Mike Biggers and Jim Cornelius in the Figure 8 barn. “The Thunderstorm Session”.
Elsewhere, Frank Jensen, another Running Iron supporter, who lives somewhere in the woods of Minnesota, and has worked as a packer and a law enforcement officer and still walks the earth as a kindred spirit, sent us a beautiful handsewn headstall, with lots of pretties on it, to help raise money for the film.

A hand sewn headstall from Frank Jensen was gifted to the movie project to help raise funds.
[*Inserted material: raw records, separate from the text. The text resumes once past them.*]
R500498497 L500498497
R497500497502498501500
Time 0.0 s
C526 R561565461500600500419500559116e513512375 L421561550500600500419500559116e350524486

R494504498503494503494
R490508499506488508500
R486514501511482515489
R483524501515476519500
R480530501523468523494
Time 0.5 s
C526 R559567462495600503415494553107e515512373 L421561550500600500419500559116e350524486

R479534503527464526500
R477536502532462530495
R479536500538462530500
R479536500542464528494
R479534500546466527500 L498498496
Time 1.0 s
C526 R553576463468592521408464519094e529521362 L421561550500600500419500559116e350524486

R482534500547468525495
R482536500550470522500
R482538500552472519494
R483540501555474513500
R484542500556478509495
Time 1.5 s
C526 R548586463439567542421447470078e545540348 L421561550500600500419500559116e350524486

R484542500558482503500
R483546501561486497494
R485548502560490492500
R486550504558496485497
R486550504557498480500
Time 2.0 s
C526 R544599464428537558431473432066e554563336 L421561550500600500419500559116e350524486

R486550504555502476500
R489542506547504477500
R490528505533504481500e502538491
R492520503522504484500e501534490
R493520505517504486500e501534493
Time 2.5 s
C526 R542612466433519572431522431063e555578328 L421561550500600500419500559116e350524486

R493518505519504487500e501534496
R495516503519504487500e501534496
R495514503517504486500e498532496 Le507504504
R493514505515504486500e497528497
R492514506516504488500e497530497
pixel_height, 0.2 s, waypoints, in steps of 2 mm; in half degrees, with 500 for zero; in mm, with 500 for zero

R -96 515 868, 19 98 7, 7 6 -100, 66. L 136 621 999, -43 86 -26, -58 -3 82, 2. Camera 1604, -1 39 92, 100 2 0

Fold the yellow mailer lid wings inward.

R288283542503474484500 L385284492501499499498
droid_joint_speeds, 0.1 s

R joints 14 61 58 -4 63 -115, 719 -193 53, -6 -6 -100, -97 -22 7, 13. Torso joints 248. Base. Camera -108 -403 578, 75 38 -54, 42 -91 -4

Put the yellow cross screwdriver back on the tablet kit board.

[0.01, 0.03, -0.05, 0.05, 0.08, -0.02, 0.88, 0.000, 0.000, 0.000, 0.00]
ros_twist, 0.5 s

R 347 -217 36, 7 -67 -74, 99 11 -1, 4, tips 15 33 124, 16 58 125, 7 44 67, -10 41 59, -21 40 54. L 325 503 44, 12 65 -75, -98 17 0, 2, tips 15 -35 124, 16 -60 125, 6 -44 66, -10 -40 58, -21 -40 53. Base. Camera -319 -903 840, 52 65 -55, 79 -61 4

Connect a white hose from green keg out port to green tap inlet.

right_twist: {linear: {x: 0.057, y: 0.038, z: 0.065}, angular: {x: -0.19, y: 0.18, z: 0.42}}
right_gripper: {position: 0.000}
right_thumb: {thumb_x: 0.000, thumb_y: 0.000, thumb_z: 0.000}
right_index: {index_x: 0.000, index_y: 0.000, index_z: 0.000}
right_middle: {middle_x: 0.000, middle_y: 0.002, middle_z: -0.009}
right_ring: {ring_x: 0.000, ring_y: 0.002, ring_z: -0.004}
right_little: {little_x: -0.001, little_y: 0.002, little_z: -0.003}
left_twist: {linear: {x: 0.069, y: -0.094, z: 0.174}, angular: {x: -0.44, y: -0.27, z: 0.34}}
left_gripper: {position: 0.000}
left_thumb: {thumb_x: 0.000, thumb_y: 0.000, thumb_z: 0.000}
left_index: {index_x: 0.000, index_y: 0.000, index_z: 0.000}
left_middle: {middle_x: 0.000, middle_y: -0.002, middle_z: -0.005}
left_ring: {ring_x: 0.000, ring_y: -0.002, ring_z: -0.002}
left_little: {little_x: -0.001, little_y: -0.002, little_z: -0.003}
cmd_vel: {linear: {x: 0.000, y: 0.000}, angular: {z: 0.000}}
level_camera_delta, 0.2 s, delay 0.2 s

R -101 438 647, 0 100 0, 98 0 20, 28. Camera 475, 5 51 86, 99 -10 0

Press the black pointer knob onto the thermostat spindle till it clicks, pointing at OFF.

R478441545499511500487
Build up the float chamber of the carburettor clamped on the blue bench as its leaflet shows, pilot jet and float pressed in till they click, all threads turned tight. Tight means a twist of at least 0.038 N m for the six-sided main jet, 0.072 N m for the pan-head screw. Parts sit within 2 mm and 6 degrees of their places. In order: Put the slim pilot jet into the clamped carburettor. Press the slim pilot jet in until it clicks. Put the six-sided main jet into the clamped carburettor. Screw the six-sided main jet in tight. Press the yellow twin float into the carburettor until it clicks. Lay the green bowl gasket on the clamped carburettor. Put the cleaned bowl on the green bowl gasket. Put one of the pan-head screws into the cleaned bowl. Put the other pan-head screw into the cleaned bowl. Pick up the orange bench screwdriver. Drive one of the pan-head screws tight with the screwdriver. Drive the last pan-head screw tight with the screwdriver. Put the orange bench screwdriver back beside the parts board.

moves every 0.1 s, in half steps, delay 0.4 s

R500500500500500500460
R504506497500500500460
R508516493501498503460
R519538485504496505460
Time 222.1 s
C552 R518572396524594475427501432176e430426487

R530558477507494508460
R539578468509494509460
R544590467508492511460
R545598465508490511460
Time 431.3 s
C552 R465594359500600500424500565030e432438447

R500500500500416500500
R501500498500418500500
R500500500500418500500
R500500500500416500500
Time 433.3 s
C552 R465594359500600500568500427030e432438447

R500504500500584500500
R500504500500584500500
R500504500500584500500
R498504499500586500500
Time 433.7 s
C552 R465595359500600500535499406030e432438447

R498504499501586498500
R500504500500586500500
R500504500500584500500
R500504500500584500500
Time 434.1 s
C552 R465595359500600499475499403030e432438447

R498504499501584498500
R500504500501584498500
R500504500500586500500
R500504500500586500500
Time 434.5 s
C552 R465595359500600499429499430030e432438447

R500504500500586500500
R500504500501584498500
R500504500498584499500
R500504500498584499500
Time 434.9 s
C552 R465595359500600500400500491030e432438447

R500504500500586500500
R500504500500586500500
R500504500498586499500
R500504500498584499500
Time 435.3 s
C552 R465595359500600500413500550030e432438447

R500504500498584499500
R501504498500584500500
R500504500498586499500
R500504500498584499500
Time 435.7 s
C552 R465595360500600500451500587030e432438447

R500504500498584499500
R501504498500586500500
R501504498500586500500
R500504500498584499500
I’m going to leave you here with a picture taken by my friend Brady Murphy, who is poised to take the reins of his family ranch. The photograph is of his father, Martin Murphy, and Brady’s son Everett. They are 70 and 7. In this photo they have just finished roping a bull, and grandfather and grandson are heading back into the timber to trail more cows. This photograph resonates for me at the deepest levels because it reminds me of times with my own grandfather — who, despite his failings, was damn sure enough a buckaroo. And it may have even caused, should Mick Murphy have been around to see it — a man who came into the country as a sponsored sheepherder and took his wages in ewes, who joined the US Army and was naturalized, fought in Europe against the Hun, and returned yet again to build a family ranch with his brothers in the Oregon outback — to quietly ask for another shot of the Irish and dab a tear from his eye. Because isn’t this the long dream precisely imagined? Isn’t this us at our western best? I think so, and I know some Murphys who think so too.
Long live cowboys.

Martin and Everett Murphy. Back into the timber for more cows. Photo Credit: Brady Murphy
Reese Crawford says
Just don’t start stripping nekked and running for the hills. Ain’t no body need to see that.
In all seriousness, lightning and fire are not something to mess with. Having been on a massive (by Ozark standards) blaze when it crowned, I have felt the dragon’s breath.
I found my self having some allergies as I looked at that last photo. My papa was the one who taught me all I know about horses and cattle. They don’t carve them like they used to. Here’s hoping the fires of today forge us in to the support beams of tomorrow’s world.
I couldn’t agree more. If’n I ever run for the hills, I’m doing it horseback anyway. And we hope this campfire helps build those support beams. That was the entire vision when we started building this outfit, on a sunny day with nice, cool, southern breeze, as I recollect.
FRANK JENSEN says
Thanks for the kind words Craig .
Thanks for being here, and for your generosity.
Nancy Becker says
Thank you so much for your kind words, Craig!! I am so humbled by your opinion of me and my endeavors! I am so grateful to know you and know that you are looking out for our mutual friend, Ruth. I greatly appreciate your gifts and talents and I hope you know I am a fan forever. You are a clear channel for your soul and heed it’s direction. Bravo!! Many blessings and love to you and yours, Nancy
TJ says
Beautiful photos, leather and glasswork! I’m certain the care and energy of homemade pieces like those, is felt on the receiving end. As a youngster visiting the family Wisconsin farm, I could feel my great grandfather’s presence and smell his pipe smoke, while walking through a three generation old barn he built by hand. The whole thing was assembled with hand crafted wood dowels. Feeling every cut and grind in there, was like stepping back into time and I’m sure the salt from his sweat was still in the wood. Sill standing today.
One value point in this current chaos, is reassessing wants versus needs and what’s really important to us as individual human beings. Local history, human moments and individual stories like those touched on and brought to life through forms of media and in projects like this, is what separates us from the beasts of the field. Biologically speaking, we are largely parasitic to the planet.
Lots of uncontrolled impulse and basic biologic behavior going on in our communities currently and we would all do well to stop and stare at some leather work, hand blown glass, or walk through a couple hundred year old barn.